State senator proposes bill that would tax water bottling companies

You can see aisles with Nestlé water bottles in stores around the state. But it is where the water is coming from that concerns environmental activists, like Clifford Mitchem.

“You have a bottled water company extracting from the aquifer,” said Mitchem, group chair for Sierra Club Calusa. “People treat the aquifer like it’s infinite resources, but it’s actually something that’s finite.”

Currently, Florida allows Seven Springs, the company Nestle buys its water from, to take more than 1.1 million gallons of water each day for a $115 annual permit fee. Dem. Sen. Annette Toddeo, a Florida state senator, said other water bottling companies pay local municipalities for water and she believes Nestlé should pay a tax for water from our springs, too.

“Water is Florida’s oil,” Toddeo said. “That is our most precious resource. We charge for oil. We charge for all kinds of natural resources. Why in the world are we not charging for water?”

Taddeo proposed a bill that would force Nestle to pay a 12.5 cent tax for every gallon of water they pump from the springs. But now, that bill has been tabled.

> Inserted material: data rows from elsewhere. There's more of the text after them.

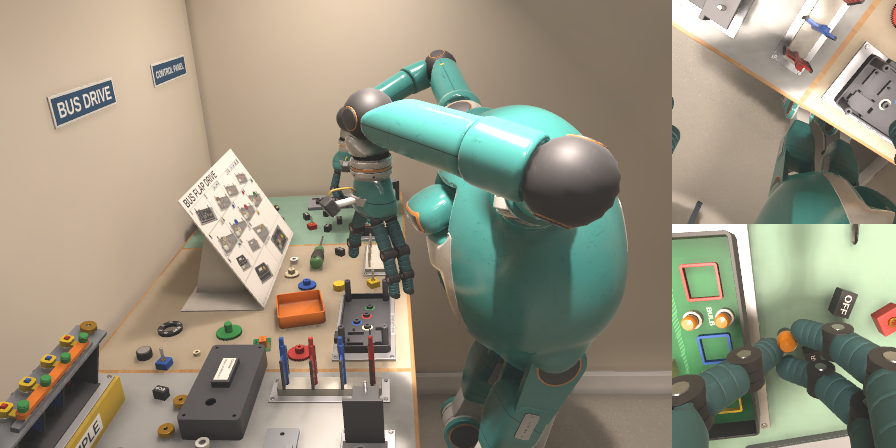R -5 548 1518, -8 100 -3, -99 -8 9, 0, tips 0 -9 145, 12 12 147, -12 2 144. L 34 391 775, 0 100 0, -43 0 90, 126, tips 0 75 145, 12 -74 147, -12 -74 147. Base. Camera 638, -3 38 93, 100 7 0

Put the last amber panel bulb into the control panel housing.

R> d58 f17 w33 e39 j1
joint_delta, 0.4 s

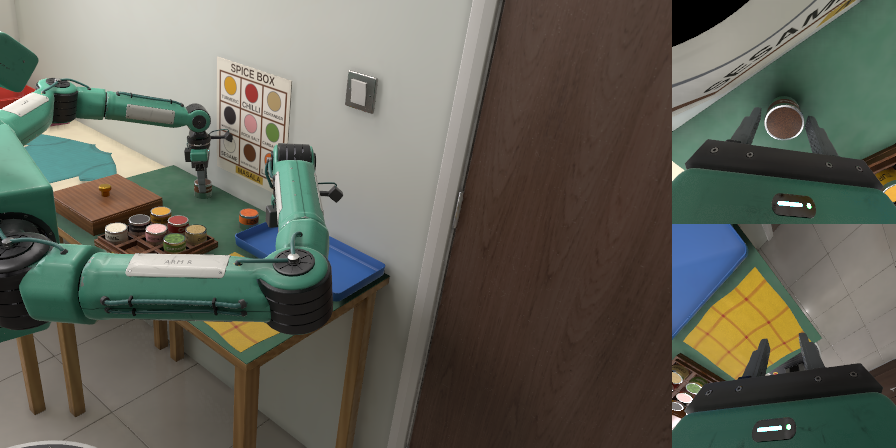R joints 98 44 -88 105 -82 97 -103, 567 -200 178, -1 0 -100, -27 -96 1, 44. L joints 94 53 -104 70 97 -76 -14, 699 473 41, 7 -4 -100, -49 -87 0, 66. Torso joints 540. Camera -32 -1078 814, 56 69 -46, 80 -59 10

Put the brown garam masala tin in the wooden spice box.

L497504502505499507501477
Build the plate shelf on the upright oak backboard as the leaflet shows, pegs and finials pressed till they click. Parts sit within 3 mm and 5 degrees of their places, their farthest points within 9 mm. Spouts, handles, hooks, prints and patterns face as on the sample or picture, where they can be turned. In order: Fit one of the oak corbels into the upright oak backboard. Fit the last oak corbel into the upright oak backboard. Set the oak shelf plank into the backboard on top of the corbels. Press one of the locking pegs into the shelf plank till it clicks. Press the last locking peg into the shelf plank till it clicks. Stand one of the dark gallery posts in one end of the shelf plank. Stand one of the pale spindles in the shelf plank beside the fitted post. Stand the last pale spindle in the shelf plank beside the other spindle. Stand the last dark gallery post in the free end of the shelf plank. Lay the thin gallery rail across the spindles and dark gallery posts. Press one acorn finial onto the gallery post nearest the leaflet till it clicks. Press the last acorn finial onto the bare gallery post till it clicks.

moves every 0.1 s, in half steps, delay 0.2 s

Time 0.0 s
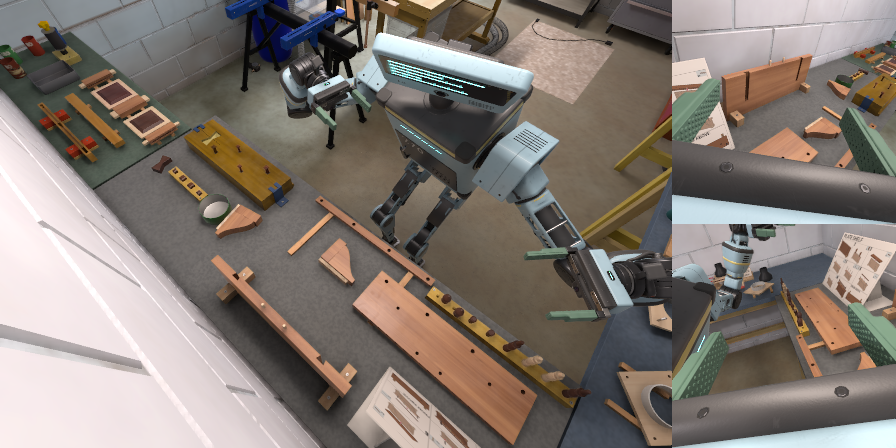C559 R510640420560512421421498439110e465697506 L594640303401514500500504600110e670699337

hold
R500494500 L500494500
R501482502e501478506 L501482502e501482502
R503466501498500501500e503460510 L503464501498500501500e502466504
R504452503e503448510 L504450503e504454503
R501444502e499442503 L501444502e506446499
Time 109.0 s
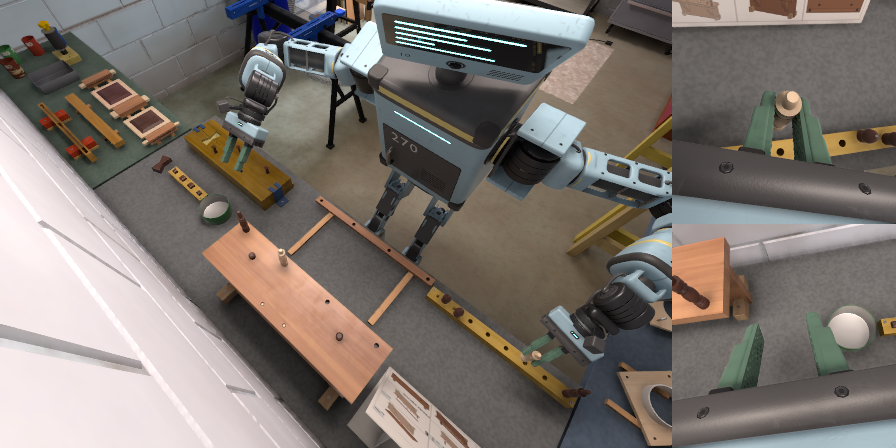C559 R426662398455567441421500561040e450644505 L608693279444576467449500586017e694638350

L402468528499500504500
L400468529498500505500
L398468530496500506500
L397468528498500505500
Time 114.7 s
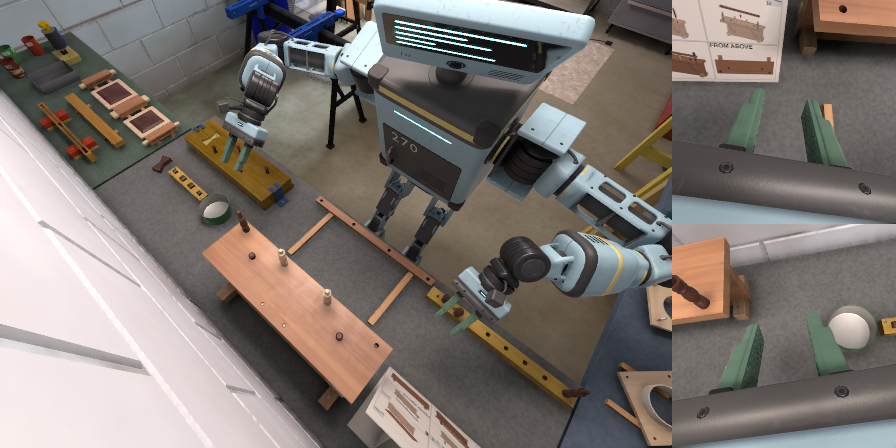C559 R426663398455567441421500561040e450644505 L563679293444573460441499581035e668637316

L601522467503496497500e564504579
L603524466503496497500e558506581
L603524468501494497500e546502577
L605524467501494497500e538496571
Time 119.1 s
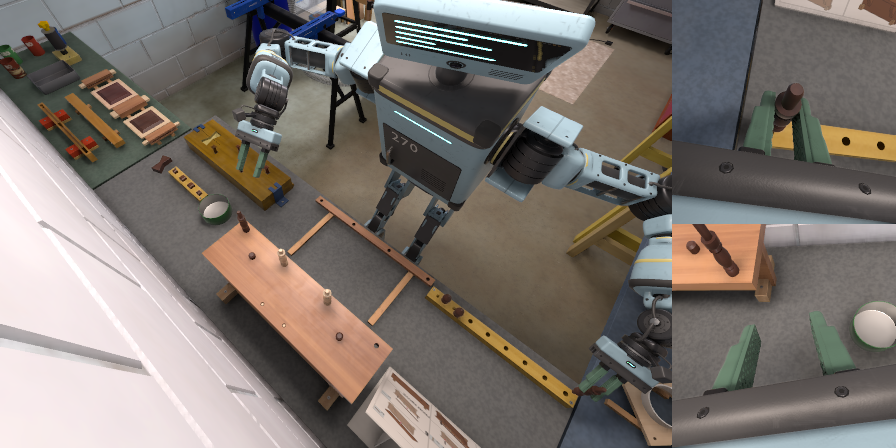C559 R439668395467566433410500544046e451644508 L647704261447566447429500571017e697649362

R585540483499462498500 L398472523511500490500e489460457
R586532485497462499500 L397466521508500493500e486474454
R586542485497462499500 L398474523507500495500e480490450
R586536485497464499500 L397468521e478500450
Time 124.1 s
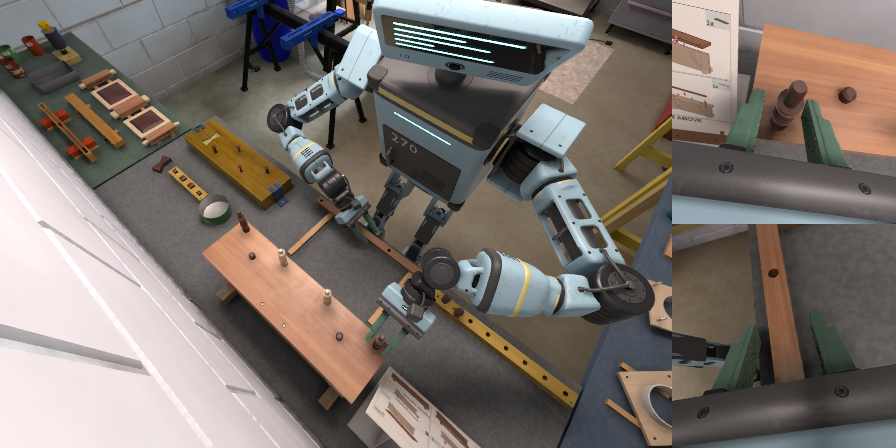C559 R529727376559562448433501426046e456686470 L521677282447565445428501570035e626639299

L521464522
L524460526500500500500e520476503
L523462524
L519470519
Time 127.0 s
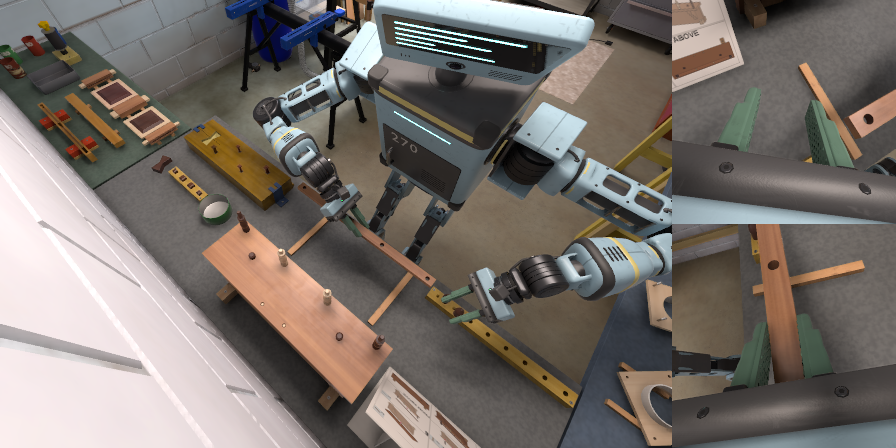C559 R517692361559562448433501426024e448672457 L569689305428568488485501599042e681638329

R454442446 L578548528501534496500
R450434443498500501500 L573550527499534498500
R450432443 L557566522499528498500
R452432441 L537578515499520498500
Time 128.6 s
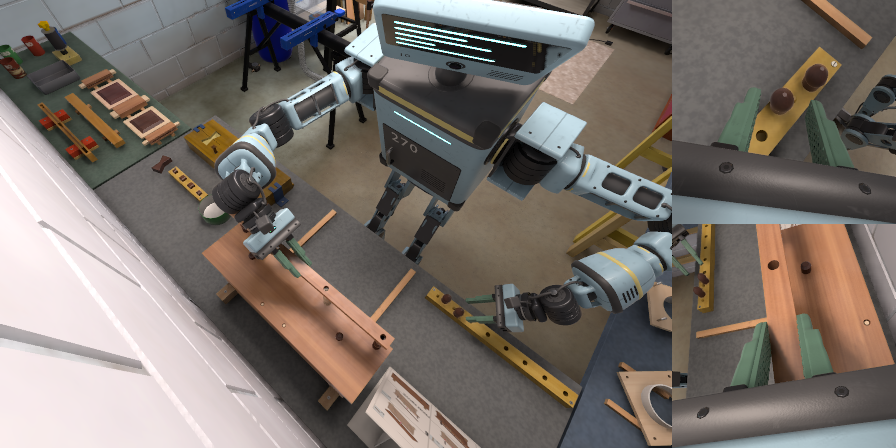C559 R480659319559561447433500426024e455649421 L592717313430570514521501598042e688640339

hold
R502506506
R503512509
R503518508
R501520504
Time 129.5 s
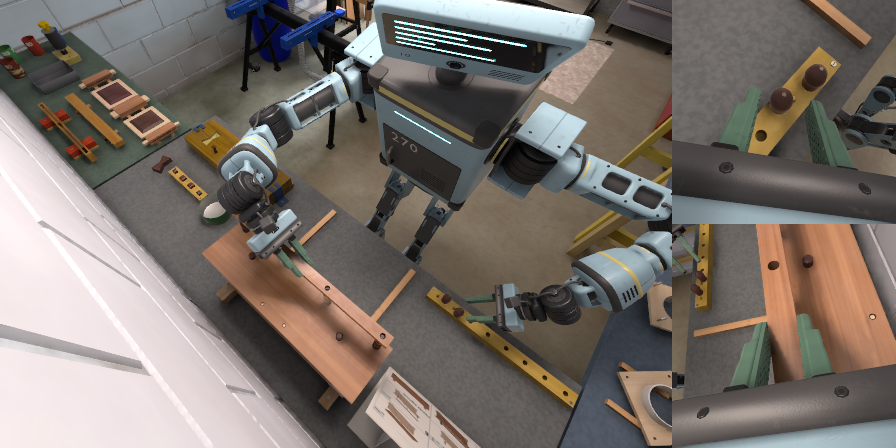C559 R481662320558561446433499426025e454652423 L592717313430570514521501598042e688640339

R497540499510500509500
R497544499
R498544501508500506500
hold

Lawmakers pushed back during the legislative session on Tuesday, arguing an excise tax on water may be unconstitutional. Nestle said such a tax would immediately lead to layoffs, with the possibility of the food and beverage company leaving Florida and taking its hundreds of jobs with it.

Taddeo told WINK News she decided to postpone the debate while her fellow lawmakers research her plan. She is not sure if the bill will resurface this session. But if it is passed, the tax revenue would be allocated to water pollution control projects.

A Nestlé Waters North America spokesperson, in a statement to WINK News, said:

“Nestlé Waters North America has expressed concerns regarding filed legislation, which unfairly target one, relatively small, type of water user in the state…We have worked to be a good neighbor in Florida for decades. It would make absolutely no sense for us to invest millions of dollars into local operations just to deplete the natural resources on which our business relies.”

“Nestlé Waters pays Seven Springs, a locally based company that holds the water use permit, for water and has done so since February of 2019.The rate Nestlé Waters pays Seven Springs for water from Ginnie Springs is comparable to the rates paid by municipal water purchasers in Tampa, Gainesville, and other Florida locations.”